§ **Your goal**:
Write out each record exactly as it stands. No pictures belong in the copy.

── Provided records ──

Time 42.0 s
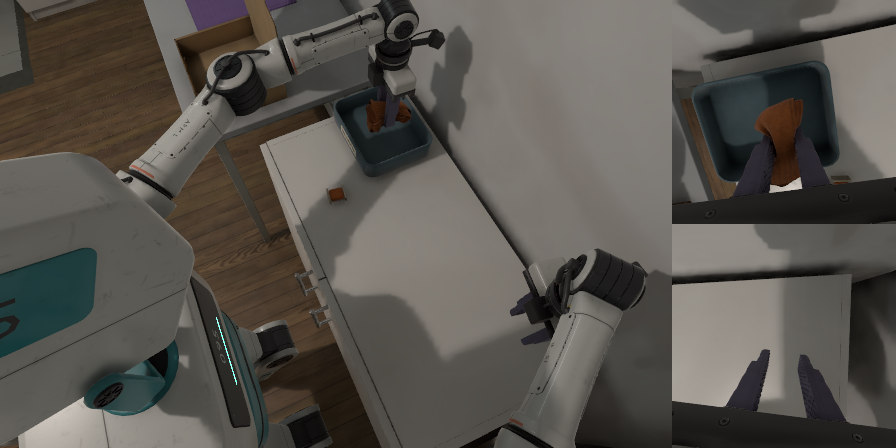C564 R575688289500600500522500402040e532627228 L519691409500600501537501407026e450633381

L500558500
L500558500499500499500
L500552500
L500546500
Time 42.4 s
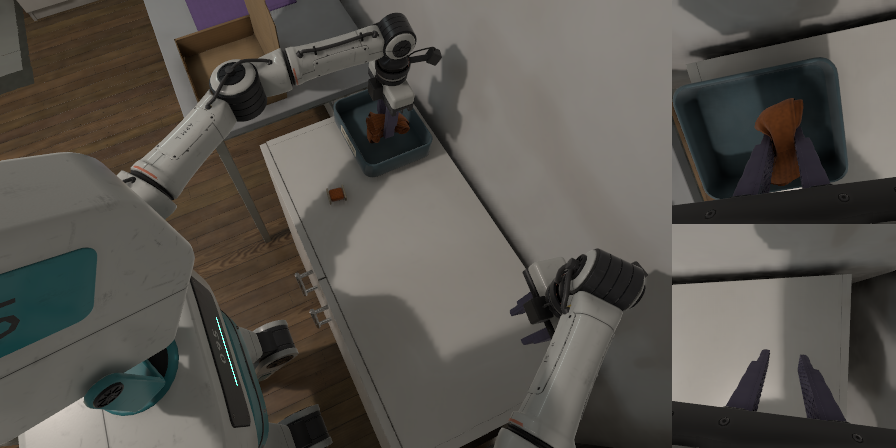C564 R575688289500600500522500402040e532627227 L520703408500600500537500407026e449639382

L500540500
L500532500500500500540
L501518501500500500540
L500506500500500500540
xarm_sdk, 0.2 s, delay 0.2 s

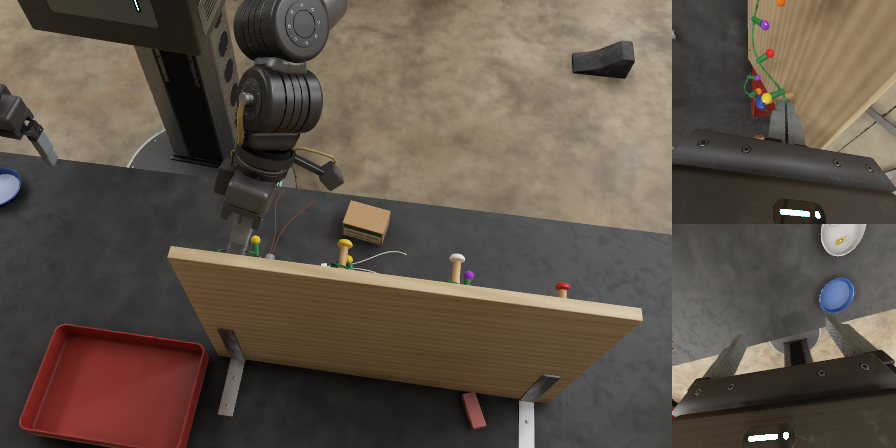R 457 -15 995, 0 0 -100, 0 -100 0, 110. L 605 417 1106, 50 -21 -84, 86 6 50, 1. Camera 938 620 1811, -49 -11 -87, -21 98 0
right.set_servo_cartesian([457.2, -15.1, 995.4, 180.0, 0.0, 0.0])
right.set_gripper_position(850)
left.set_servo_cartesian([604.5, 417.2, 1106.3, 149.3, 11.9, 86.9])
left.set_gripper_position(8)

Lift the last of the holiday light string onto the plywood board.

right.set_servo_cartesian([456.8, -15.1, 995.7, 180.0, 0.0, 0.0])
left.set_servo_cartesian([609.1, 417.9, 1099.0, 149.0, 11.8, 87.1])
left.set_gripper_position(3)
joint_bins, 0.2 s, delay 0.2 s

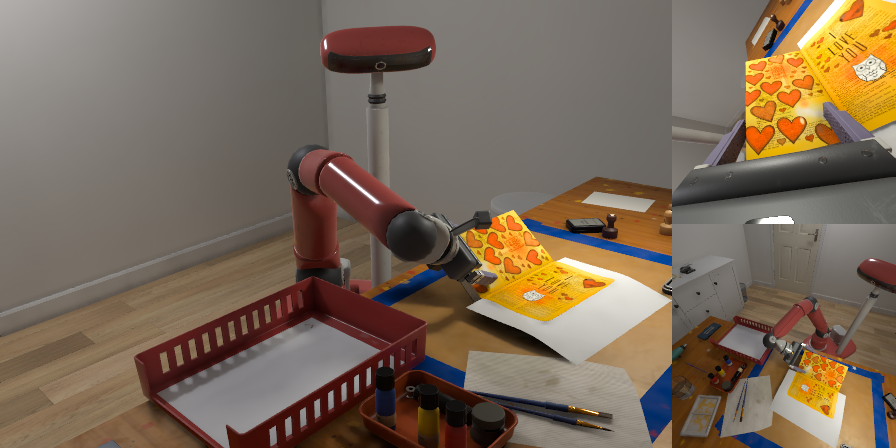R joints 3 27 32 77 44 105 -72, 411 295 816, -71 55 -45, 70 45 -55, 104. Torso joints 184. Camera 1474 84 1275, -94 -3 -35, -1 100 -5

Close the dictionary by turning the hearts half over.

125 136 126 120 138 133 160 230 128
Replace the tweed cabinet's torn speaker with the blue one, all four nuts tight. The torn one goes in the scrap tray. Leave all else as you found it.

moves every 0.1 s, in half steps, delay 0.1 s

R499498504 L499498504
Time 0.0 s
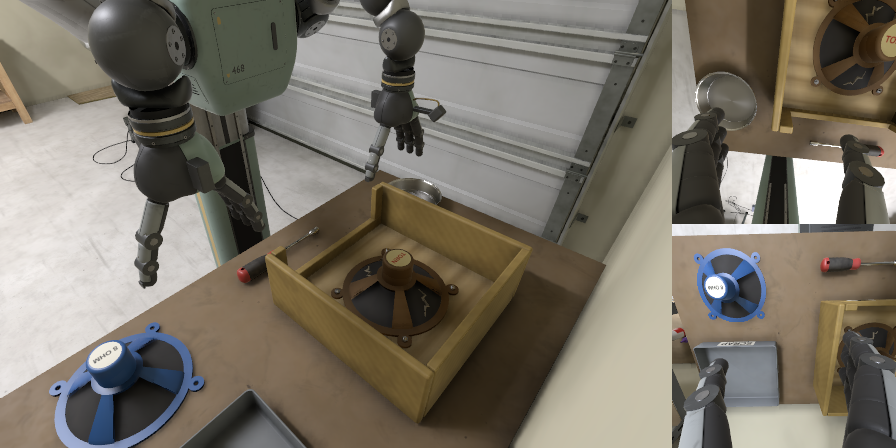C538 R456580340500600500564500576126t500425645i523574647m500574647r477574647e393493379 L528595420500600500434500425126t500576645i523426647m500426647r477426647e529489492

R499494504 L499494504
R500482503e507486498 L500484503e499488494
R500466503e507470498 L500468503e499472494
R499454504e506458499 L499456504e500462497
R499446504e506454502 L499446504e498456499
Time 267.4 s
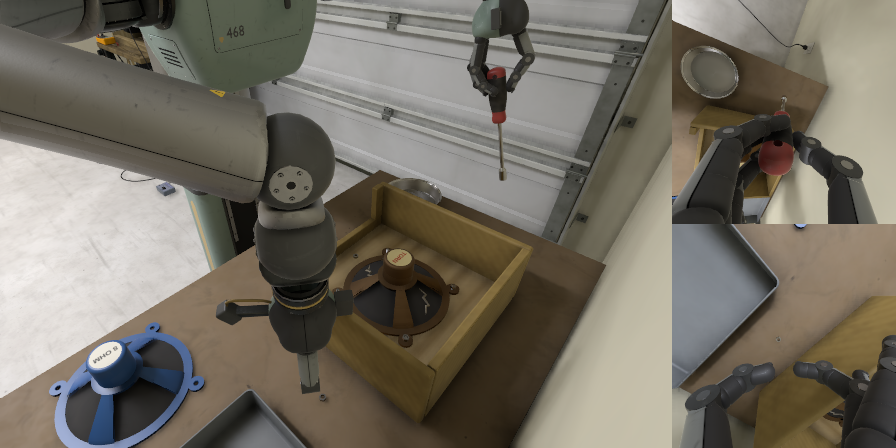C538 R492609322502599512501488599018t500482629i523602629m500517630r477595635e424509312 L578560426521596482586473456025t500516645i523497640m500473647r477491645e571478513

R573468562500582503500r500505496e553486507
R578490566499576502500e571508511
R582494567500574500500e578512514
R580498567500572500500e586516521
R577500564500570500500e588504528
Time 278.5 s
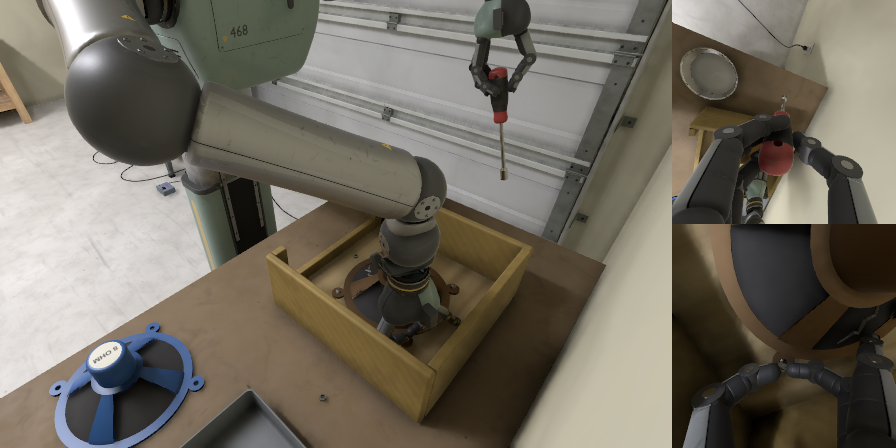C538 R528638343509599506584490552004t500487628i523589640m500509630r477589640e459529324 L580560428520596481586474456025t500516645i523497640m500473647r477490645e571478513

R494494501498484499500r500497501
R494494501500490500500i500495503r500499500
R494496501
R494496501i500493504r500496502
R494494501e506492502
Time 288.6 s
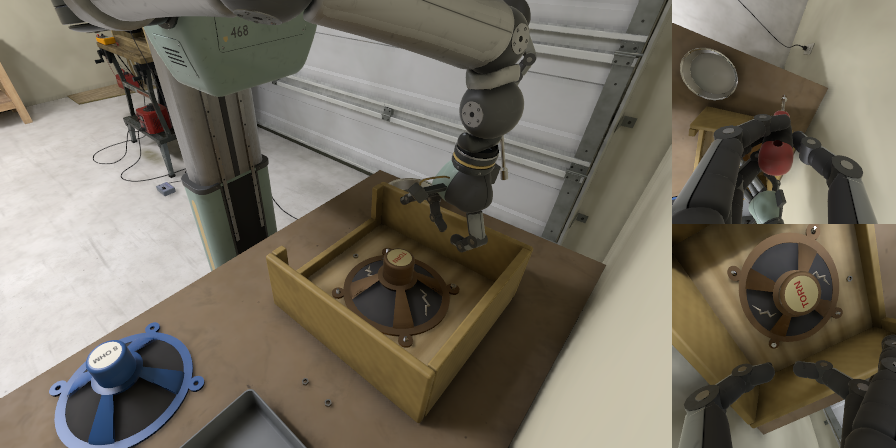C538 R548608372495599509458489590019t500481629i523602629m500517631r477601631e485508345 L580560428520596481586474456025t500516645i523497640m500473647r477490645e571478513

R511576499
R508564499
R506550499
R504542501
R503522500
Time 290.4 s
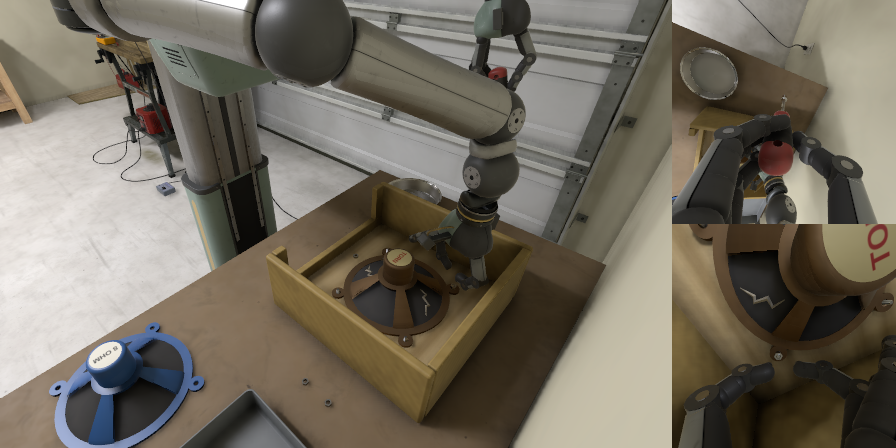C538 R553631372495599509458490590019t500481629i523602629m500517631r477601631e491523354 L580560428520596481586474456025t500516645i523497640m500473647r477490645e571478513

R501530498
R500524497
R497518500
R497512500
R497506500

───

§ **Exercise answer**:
Time 42.0 s
C564 R575688289500600500522500402040e532627228 L519691409500600501537501407026e450633381

L500558500
L500558500499500499500
L500552500
L500546500
Time 42.4 s
C564 R575688289500600500522500402040e532627227 L520703408500600500537500407026e449639382

L500540500
L500532500500500500540
L501518501500500500540
L500506500500500500540
xarm_sdk, 0.2 s, delay 0.2 s

R 457 -15 995, 0 0 -100, 0 -100 0, 110. L 605 417 1106, 50 -21 -84, 86 6 50, 1. Camera 938 620 1811, -49 -11 -87, -21 98 0
right.set_servo_cartesian([457.2, -15.1, 995.4, 180.0, 0.0, 0.0])
right.set_gripper_position(850)
left.set_servo_cartesian([604.5, 417.2, 1106.3, 149.3, 11.9, 86.9])
left.set_gripper_position(8)

Lift the last of the holiday light string onto the plywood board.

right.set_servo_cartesian([456.8, -15.1, 995.7, 180.0, 0.0, 0.0])
left.set_servo_cartesian([609.1, 417.9, 1099.0, 149.0, 11.8, 87.1])
left.set_gripper_position(3)
joint_bins, 0.2 s, delay 0.2 s

R joints 3 27 32 77 44 105 -72, 411 295 816, -71 55 -45, 70 45 -55, 104. Torso joints 184. Camera 1474 84 1275, -94 -3 -35, -1 100 -5

Close the dictionary by turning the hearts half over.

125 136 126 120 138 133 160 230 128
Replace the tweed cabinet's torn speaker with the blue one, all four nuts tight. The torn one goes in the scrap tray. Leave all else as you found it.

moves every 0.1 s, in half steps, delay 0.1 s

R499498504 L499498504
Time 0.0 s
C538 R456580340500600500564500576126t500425645i523574647m500574647r477574647e393493379 L528595420500600500434500425126t500576645i523426647m500426647r477426647e529489492

R499494504 L499494504
R500482503e507486498 L500484503e499488494
R500466503e507470498 L500468503e499472494
R499454504e506458499 L499456504e500462497
R499446504e506454502 L499446504e498456499
Time 267.4 s
C538 R492609322502599512501488599018t500482629i523602629m500517630r477595635e424509312 L578560426521596482586473456025t500516645i523497640m500473647r477491645e571478513

R573468562500582503500r500505496e553486507
R578490566499576502500e571508511
R582494567500574500500e578512514
R580498567500572500500e586516521
R577500564500570500500e588504528
Time 278.5 s
C538 R528638343509599506584490552004t500487628i523589640m500509630r477589640e459529324 L580560428520596481586474456025t500516645i523497640m500473647r477490645e571478513

R494494501498484499500r500497501
R494494501500490500500i500495503r500499500
R494496501
R494496501i500493504r500496502
R494494501e506492502
Time 288.6 s
C538 R548608372495599509458489590019t500481629i523602629m500517631r477601631e485508345 L580560428520596481586474456025t500516645i523497640m500473647r477490645e571478513

R511576499
R508564499
R506550499
R504542501
R503522500
Time 290.4 s
C538 R553631372495599509458490590019t500481629i523602629m500517631r477601631e491523354 L580560428520596481586474456025t500516645i523497640m500473647r477490645e571478513

R501530498
R500524497
R497518500
R497512500
R497506500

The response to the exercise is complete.